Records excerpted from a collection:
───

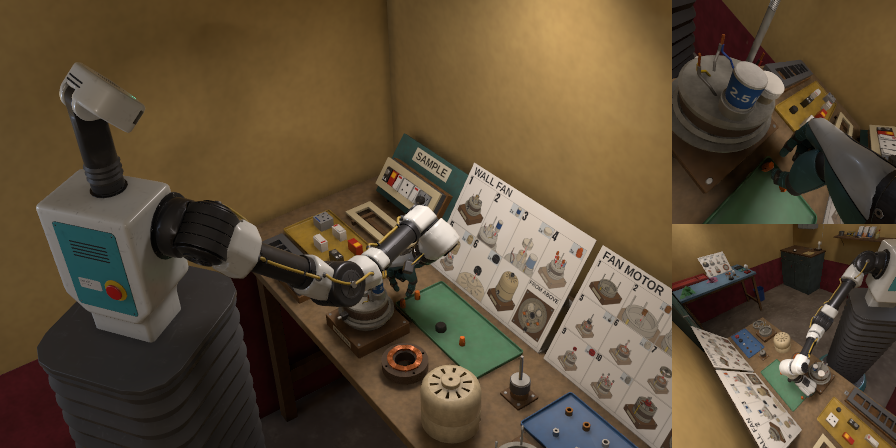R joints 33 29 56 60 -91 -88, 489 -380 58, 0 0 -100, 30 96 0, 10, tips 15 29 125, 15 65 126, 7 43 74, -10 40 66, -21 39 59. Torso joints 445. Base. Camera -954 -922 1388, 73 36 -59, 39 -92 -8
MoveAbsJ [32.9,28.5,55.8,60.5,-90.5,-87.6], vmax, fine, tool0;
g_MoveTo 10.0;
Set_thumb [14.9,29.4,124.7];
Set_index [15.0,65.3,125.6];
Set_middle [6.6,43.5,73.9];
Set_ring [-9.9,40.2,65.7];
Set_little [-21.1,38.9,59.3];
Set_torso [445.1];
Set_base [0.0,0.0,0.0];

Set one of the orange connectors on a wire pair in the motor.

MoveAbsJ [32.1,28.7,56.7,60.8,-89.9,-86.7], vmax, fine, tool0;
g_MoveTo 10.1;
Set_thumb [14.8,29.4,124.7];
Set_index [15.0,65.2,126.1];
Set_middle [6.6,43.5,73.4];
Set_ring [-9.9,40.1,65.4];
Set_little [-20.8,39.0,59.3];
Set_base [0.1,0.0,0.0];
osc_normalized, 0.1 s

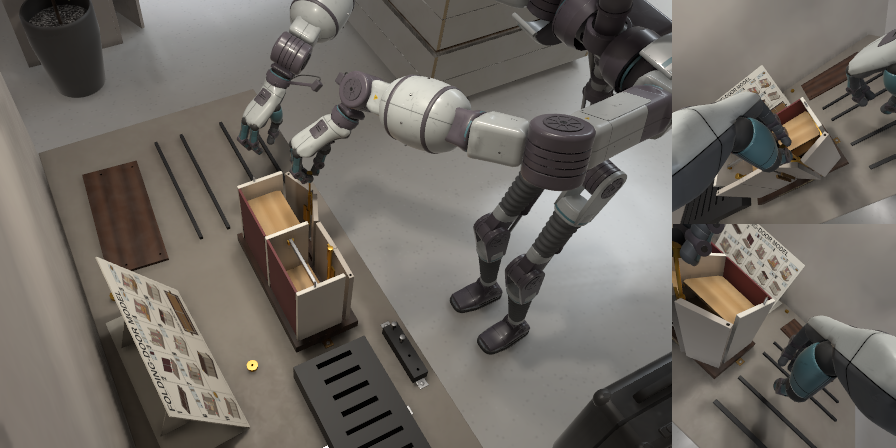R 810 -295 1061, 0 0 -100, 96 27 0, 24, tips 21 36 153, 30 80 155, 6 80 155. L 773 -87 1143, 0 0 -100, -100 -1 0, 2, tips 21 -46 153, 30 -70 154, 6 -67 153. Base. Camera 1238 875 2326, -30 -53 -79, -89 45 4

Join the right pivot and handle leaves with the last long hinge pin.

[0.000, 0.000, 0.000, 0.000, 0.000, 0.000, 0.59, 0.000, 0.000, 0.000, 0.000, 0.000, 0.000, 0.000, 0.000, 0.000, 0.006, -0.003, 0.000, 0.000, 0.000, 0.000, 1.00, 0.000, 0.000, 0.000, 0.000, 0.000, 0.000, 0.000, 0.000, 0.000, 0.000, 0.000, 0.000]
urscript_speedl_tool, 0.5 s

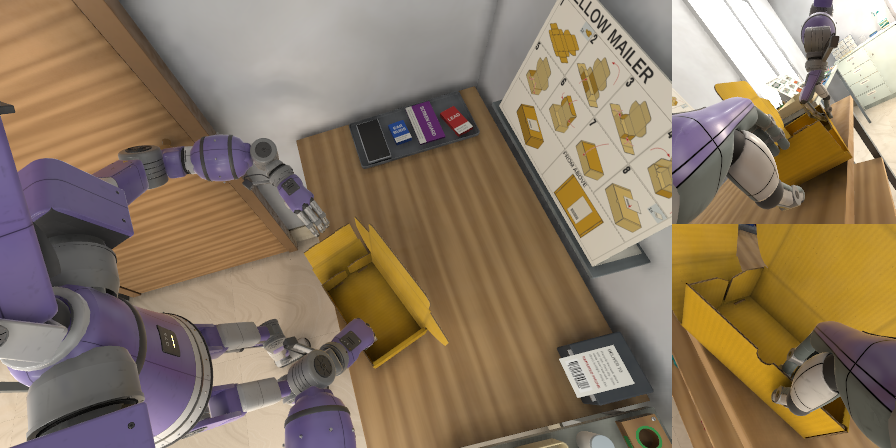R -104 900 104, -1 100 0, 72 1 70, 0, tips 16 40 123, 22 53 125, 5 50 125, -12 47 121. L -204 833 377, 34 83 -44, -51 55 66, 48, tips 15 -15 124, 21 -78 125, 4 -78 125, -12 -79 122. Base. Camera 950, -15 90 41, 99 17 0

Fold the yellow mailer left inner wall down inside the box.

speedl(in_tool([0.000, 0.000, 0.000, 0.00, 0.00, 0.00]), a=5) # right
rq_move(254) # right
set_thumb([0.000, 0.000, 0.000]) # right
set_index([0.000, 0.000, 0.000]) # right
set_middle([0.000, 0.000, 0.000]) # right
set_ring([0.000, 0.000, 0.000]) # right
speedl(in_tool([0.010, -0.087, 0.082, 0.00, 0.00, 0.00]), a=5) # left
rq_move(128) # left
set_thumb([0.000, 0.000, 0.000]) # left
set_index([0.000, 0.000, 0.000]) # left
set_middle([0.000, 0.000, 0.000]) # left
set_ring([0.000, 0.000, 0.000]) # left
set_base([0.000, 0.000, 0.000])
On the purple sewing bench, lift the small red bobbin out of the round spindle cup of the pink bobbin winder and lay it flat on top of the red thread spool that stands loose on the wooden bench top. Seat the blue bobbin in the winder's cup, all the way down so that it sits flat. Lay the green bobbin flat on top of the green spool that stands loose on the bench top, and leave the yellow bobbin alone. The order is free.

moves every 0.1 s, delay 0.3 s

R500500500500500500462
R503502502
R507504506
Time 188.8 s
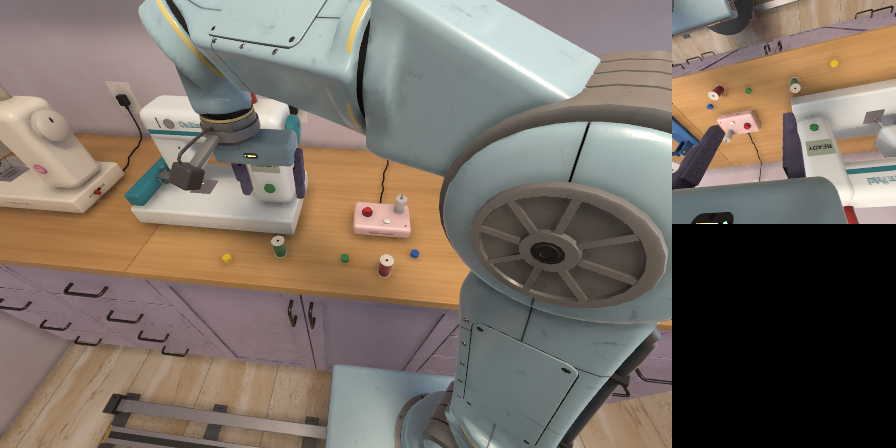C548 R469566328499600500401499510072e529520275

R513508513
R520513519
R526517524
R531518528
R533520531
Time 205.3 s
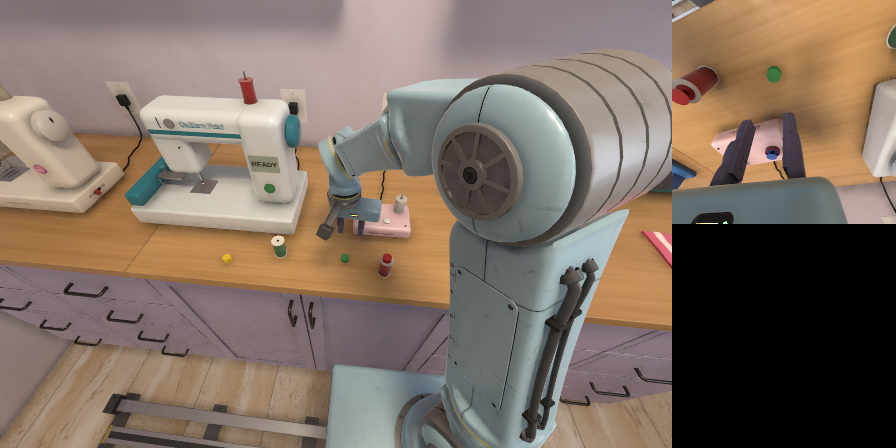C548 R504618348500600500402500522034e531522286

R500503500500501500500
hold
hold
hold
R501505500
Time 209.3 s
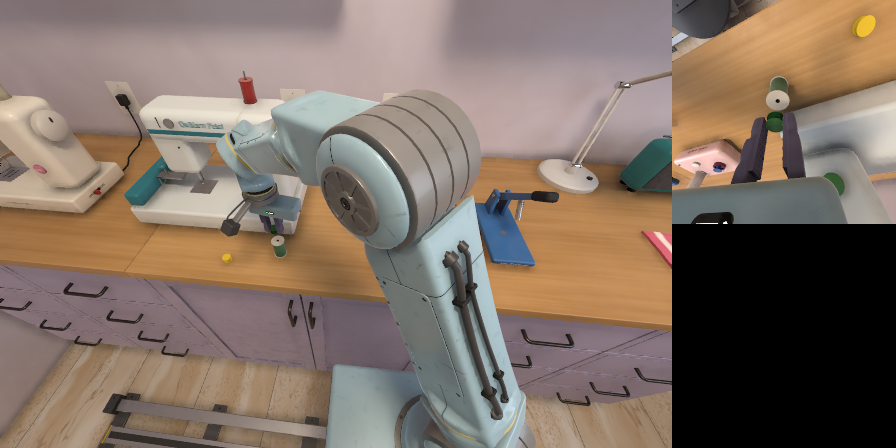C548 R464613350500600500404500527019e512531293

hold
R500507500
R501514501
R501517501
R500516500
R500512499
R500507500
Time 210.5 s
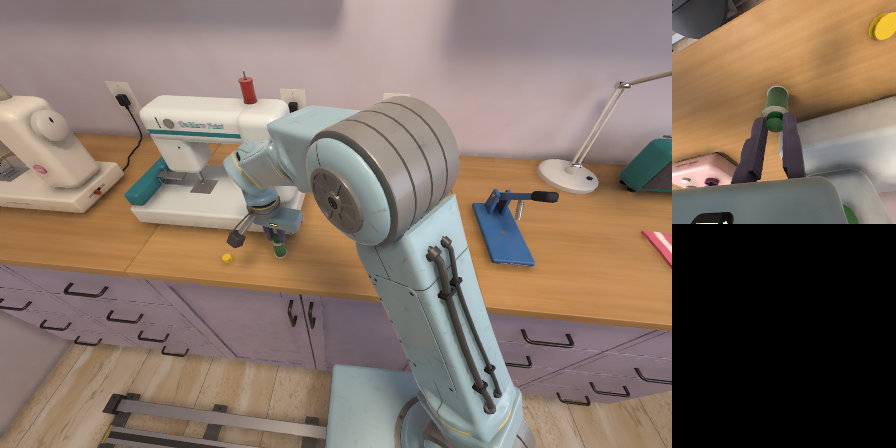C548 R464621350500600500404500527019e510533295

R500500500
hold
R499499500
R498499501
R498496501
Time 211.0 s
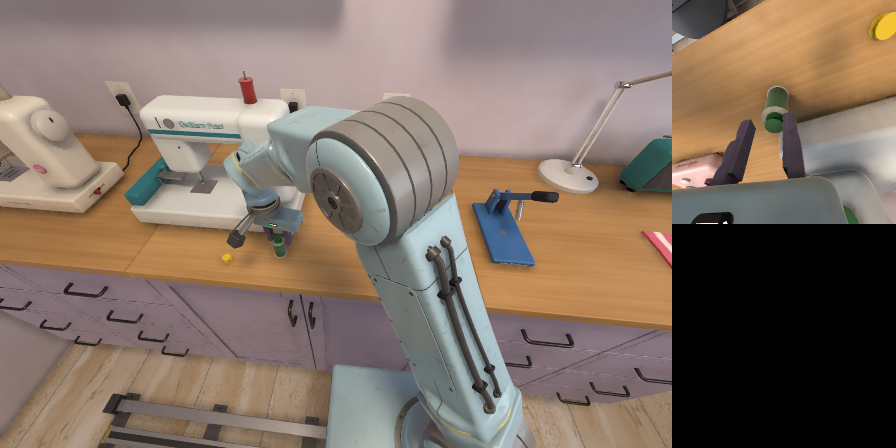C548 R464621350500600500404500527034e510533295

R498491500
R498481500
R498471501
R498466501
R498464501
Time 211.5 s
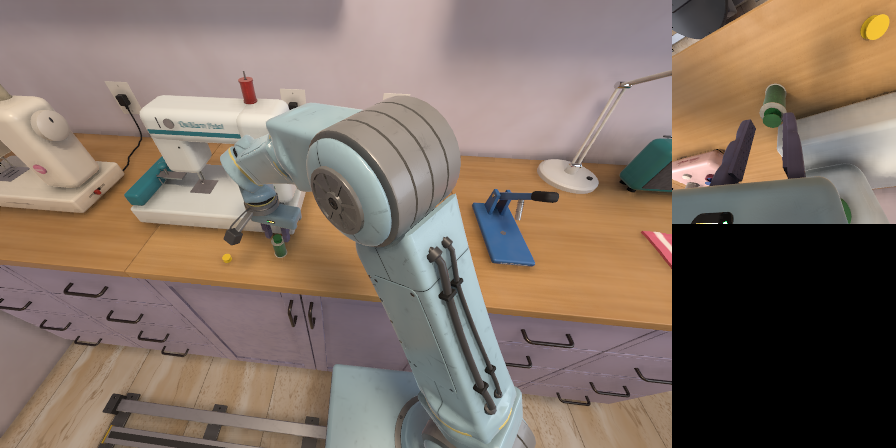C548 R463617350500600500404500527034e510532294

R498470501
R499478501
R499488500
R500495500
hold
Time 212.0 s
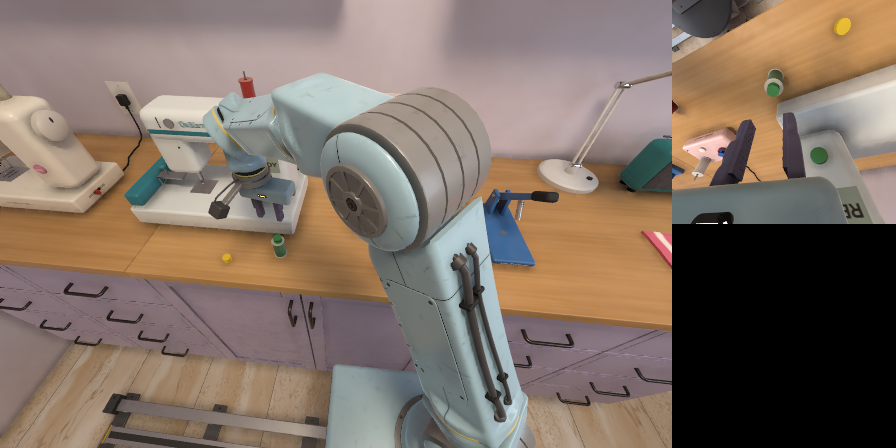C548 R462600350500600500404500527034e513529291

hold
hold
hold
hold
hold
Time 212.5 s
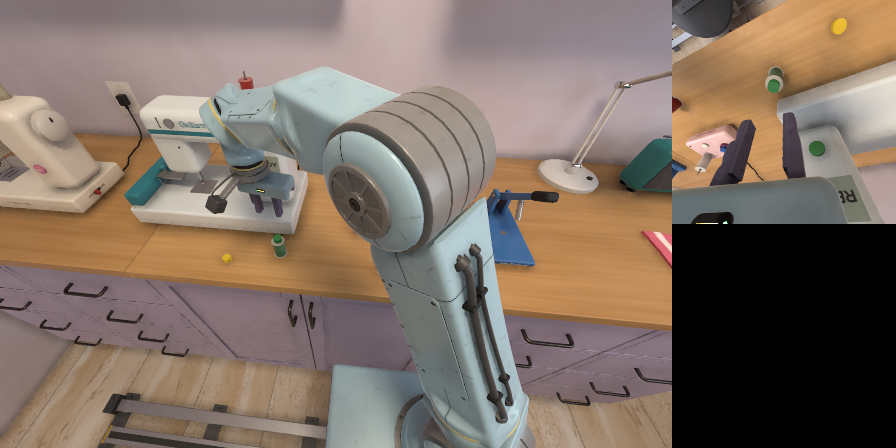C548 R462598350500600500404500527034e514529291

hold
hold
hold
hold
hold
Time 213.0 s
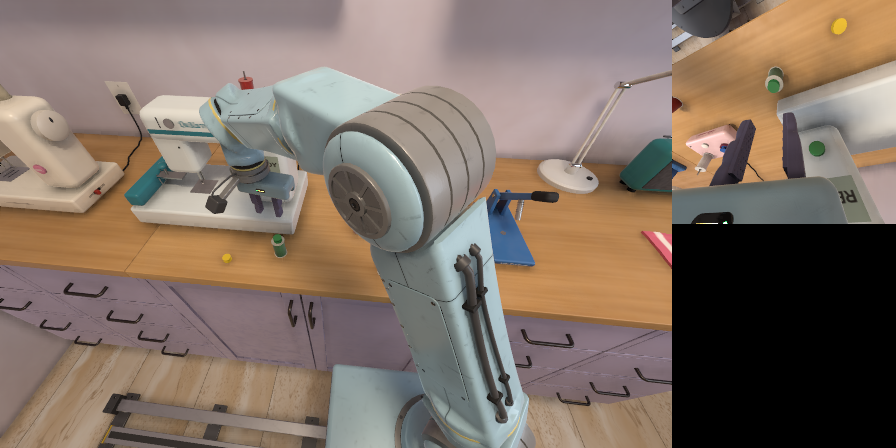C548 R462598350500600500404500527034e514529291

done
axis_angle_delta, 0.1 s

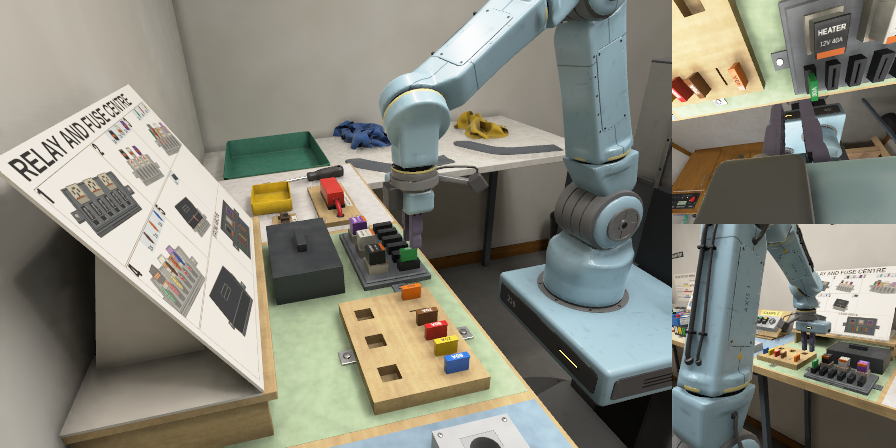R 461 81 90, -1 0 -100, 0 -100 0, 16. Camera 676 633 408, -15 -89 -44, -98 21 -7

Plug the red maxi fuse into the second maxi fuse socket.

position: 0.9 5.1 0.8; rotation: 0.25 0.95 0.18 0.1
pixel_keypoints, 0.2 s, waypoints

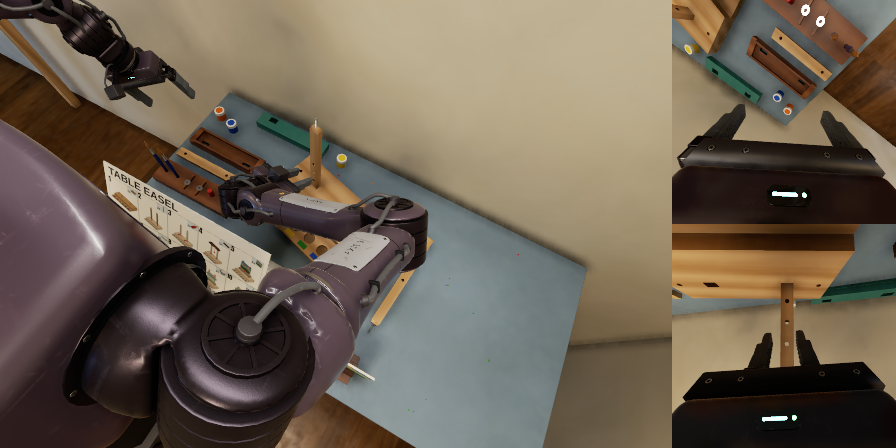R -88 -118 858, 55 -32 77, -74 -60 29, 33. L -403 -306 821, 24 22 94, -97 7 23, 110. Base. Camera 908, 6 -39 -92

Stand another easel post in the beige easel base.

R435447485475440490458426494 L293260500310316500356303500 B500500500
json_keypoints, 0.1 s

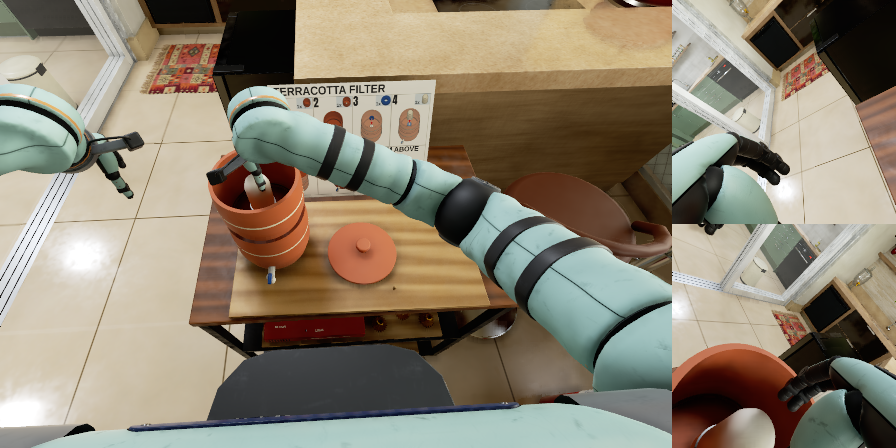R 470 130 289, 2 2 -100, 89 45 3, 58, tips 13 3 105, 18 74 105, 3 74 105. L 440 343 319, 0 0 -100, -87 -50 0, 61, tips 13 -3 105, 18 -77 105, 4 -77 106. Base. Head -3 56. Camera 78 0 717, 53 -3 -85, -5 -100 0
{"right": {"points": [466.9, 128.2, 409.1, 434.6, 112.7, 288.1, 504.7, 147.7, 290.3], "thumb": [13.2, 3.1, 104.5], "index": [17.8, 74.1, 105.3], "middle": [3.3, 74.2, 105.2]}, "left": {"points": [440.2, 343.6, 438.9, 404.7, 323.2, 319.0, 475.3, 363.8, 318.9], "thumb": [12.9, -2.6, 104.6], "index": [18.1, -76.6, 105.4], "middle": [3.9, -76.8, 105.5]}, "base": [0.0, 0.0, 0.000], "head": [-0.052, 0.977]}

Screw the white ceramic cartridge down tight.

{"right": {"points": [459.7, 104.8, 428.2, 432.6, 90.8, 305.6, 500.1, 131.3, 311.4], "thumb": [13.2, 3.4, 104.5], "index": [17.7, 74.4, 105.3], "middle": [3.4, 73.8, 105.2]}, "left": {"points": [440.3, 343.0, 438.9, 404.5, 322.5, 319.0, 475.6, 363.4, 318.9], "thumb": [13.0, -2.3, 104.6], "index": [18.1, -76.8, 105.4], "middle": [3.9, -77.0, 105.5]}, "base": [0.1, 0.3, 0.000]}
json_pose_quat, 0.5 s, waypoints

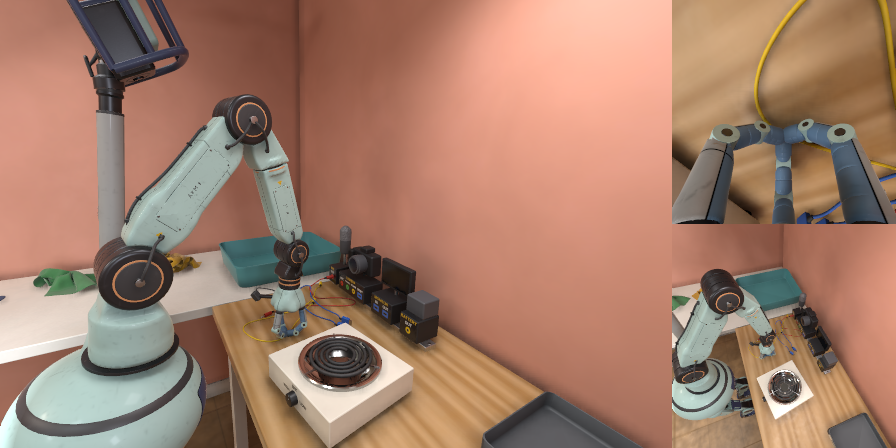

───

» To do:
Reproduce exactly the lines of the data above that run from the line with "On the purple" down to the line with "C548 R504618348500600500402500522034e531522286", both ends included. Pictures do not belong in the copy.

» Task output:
On the purple sewing bench, lift the small red bobbin out of the round spindle cup of the pink bobbin winder and lay it flat on top of the red thread spool that stands loose on the wooden bench top. Seat the blue bobbin in the winder's cup, all the way down so that it sits flat. Lay the green bobbin flat on top of the green spool that stands loose on the bench top, and leave the yellow bobbin alone. The order is free.

moves every 0.1 s, delay 0.3 s

R500500500500500500462
R503502502
R507504506
Time 188.8 s
C548 R469566328499600500401499510072e529520275

R513508513
R520513519
R526517524
R531518528
R533520531
Time 205.3 s
C548 R504618348500600500402500522034e531522286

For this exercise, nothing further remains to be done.